The last two Tech Tuesdays were about common blindspots for all engineering founding teams (marketing, sales) and ditto for all business founding teams (technology). In the comments Brandon asked “how many designer led companies have these problems”? The short answer is “it depends”! What does it depend on? What you mean by “designer.”
If by designer you mean someone who is in love with a pretty surface (UI) then I have actually seen both failure modes – failure to deliver the actual product (fear of technology) and also failure to market and sell (build it and they will come). And if that is not bad enough I have seen a third failure mode which is delivering and marketing a pretty product but one that nobody actually winds up using.
If on the other hand by designer you mean someone who cares deeply about how something feels and works for the customer then you have your best shot at avoiding all of these problems. There are three critical pieces here: feels, works and customer. The feels part includes how the product looks but also how it is marketed and sold (as that also impacts how people feel about it). The works part means appreciating the importance of the underlying technology in enabling that feeling.

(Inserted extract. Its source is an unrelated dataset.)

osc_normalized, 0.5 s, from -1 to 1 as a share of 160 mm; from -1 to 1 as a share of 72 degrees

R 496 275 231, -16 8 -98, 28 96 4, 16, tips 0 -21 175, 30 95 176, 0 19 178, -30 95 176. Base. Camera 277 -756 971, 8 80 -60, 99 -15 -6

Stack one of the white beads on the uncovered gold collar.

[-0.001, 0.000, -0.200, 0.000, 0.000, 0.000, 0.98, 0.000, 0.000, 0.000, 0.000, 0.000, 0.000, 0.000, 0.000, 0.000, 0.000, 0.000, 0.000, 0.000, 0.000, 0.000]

And the focus on the customer is what drives the usability and usefulness of the product.
It is that three way combination that marks the most successful companies. His astute sense for all three was also the hallmark of Steve Jobs. In their brand new (released today!) book “Customers Included” Mark Hurst and Phil Terry do a terrific job debunking the notion that Jobs created products without the customer. So yes, that kind of design is the best way to avoid the key traps I described in the two previous posts.